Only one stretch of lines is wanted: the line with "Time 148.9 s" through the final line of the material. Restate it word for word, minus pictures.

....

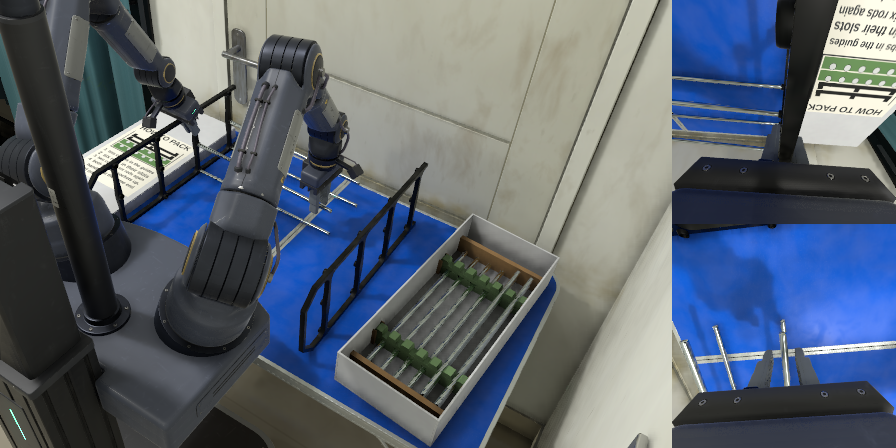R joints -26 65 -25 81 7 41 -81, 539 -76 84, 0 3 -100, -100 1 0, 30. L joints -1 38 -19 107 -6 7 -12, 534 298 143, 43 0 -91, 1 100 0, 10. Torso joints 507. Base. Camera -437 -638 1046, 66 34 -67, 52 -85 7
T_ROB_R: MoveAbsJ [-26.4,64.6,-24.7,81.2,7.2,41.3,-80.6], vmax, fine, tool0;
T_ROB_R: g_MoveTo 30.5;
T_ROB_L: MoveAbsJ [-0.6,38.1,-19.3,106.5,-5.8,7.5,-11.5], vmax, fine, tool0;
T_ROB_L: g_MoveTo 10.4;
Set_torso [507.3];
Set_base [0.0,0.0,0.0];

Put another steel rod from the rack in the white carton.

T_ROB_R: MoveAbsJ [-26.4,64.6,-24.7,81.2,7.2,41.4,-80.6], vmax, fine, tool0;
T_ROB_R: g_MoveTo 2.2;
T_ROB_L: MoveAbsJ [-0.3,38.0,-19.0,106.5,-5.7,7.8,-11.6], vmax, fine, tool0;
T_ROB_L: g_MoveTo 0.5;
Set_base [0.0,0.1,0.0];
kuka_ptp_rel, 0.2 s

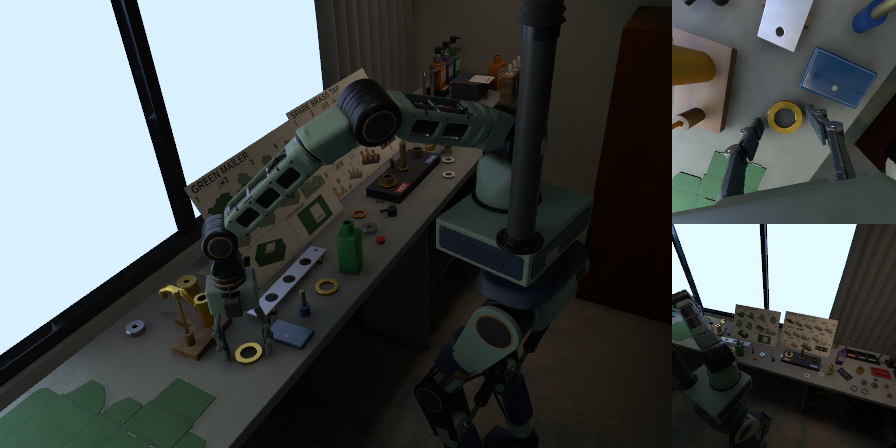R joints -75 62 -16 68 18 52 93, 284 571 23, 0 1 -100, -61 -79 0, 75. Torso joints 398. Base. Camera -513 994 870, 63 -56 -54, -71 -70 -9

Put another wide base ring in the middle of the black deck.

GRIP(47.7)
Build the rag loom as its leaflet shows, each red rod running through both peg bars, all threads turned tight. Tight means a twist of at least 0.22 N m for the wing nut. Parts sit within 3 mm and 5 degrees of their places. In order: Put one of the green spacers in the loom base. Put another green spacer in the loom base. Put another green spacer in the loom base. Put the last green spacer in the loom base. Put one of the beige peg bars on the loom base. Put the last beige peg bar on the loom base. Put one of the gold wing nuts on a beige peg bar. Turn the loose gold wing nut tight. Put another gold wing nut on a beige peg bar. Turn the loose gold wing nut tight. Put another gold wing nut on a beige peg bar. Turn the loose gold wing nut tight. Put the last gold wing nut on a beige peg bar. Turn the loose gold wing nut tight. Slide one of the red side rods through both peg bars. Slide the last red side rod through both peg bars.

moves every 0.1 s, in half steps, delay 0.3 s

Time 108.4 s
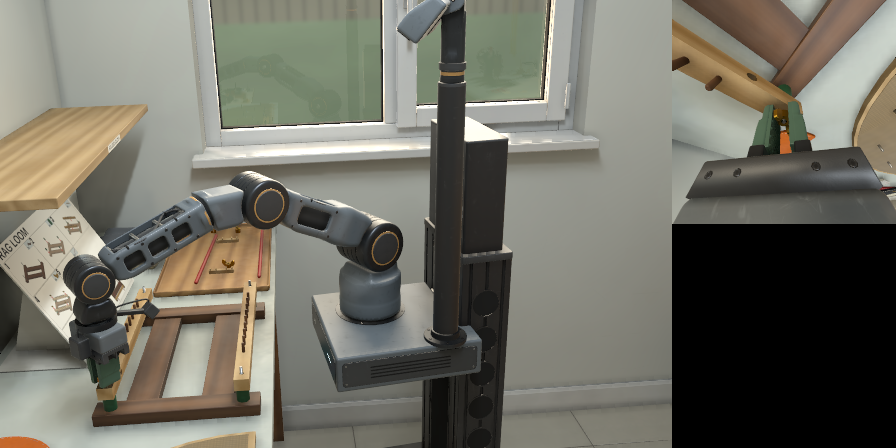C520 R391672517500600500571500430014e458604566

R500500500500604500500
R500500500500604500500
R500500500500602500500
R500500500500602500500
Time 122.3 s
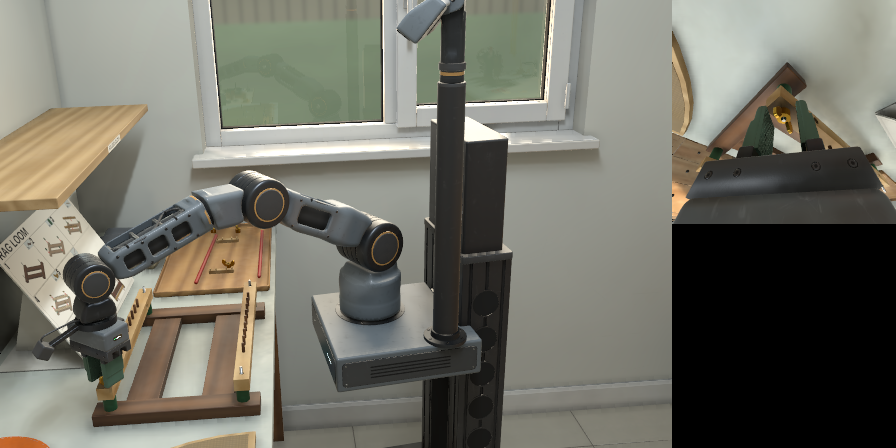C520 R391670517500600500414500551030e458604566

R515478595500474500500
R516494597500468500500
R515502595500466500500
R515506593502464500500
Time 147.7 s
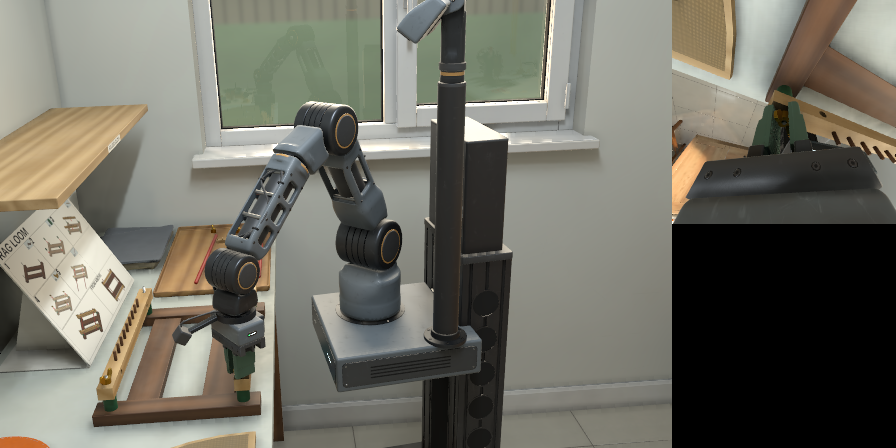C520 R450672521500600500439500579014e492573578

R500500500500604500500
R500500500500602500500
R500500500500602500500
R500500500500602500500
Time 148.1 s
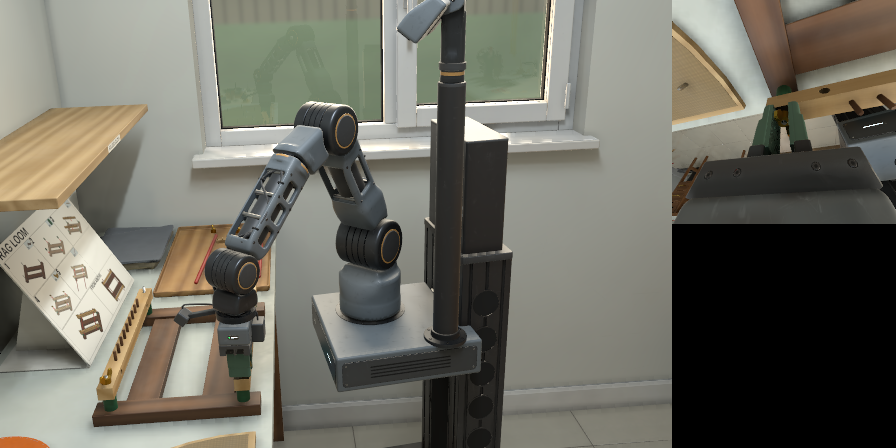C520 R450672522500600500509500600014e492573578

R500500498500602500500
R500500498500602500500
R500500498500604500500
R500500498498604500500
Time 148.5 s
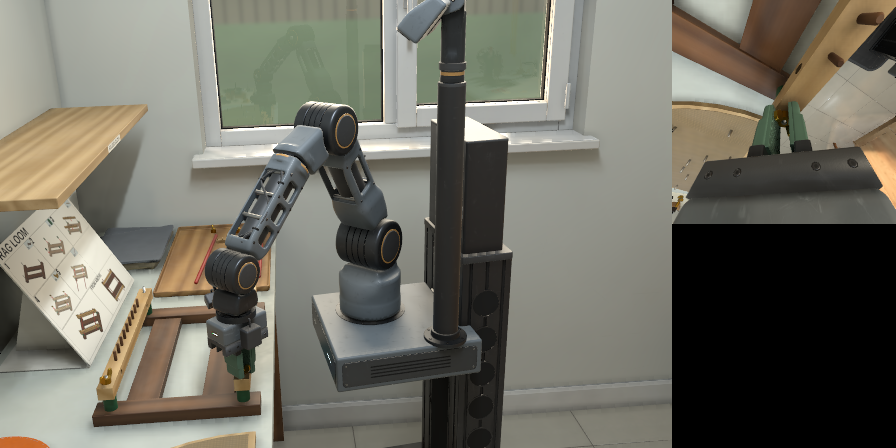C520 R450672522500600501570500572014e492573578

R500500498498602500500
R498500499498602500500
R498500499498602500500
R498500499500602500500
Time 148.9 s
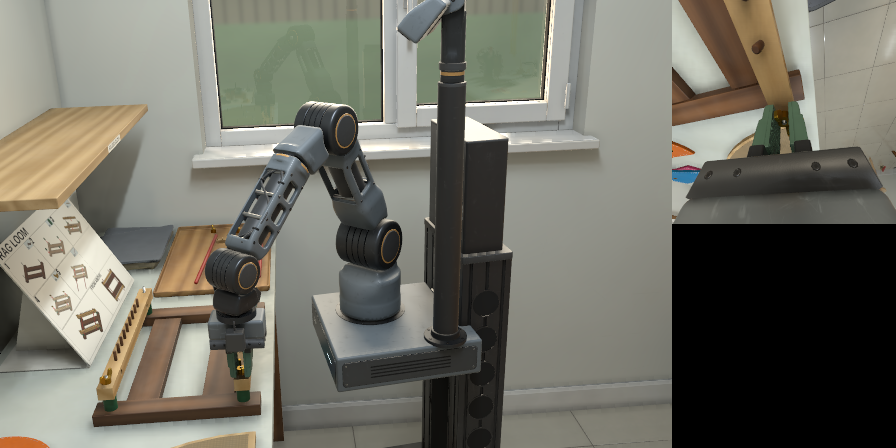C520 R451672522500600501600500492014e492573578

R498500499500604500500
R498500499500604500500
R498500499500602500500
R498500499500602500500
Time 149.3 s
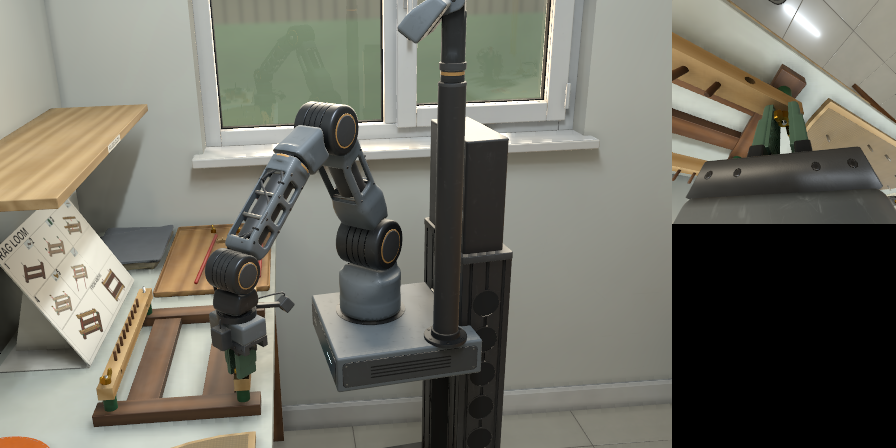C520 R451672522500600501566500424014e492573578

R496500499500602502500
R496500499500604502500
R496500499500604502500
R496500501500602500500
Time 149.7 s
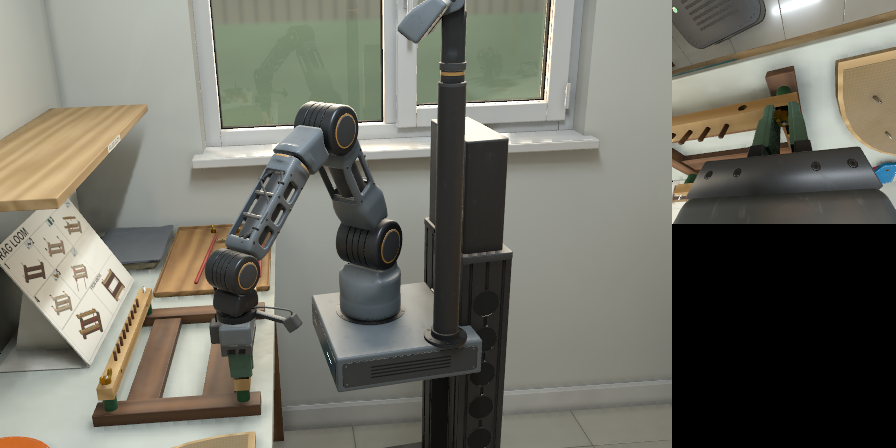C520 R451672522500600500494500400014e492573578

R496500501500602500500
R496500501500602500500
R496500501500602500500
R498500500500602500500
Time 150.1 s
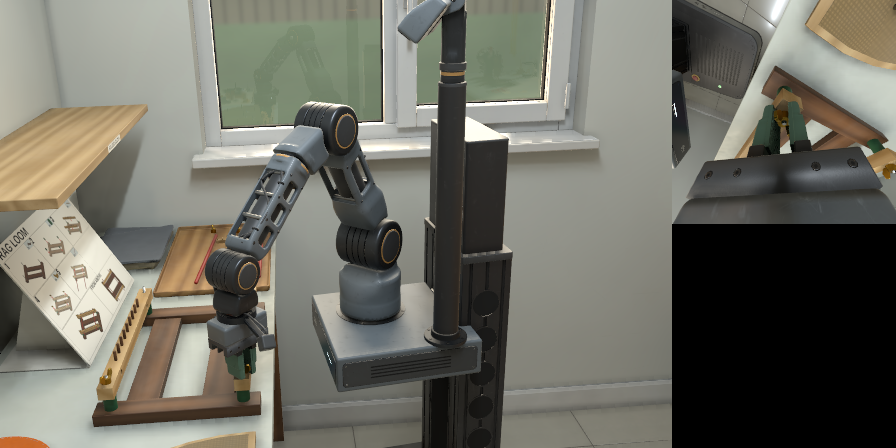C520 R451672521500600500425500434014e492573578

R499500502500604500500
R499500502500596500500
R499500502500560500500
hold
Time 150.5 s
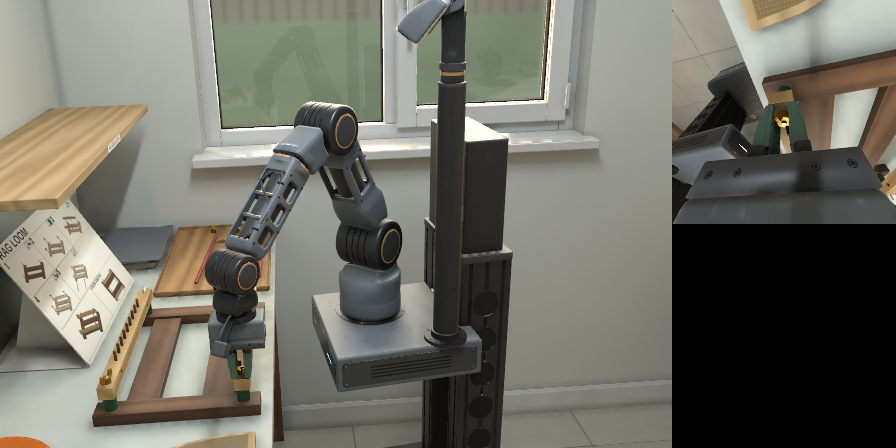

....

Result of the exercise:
Time 148.9 s
C520 R451672522500600501600500492014e492573578

R498500499500604500500
R498500499500604500500
R498500499500602500500
R498500499500602500500
Time 149.3 s
C520 R451672522500600501566500424014e492573578

R496500499500602502500
R496500499500604502500
R496500499500604502500
R496500501500602500500
Time 149.7 s
C520 R451672522500600500494500400014e492573578

R496500501500602500500
R496500501500602500500
R496500501500602500500
R498500500500602500500
Time 150.1 s
C520 R451672521500600500425500434014e492573578

R499500502500604500500
R499500502500596500500
R499500502500560500500
hold
Time 150.5 s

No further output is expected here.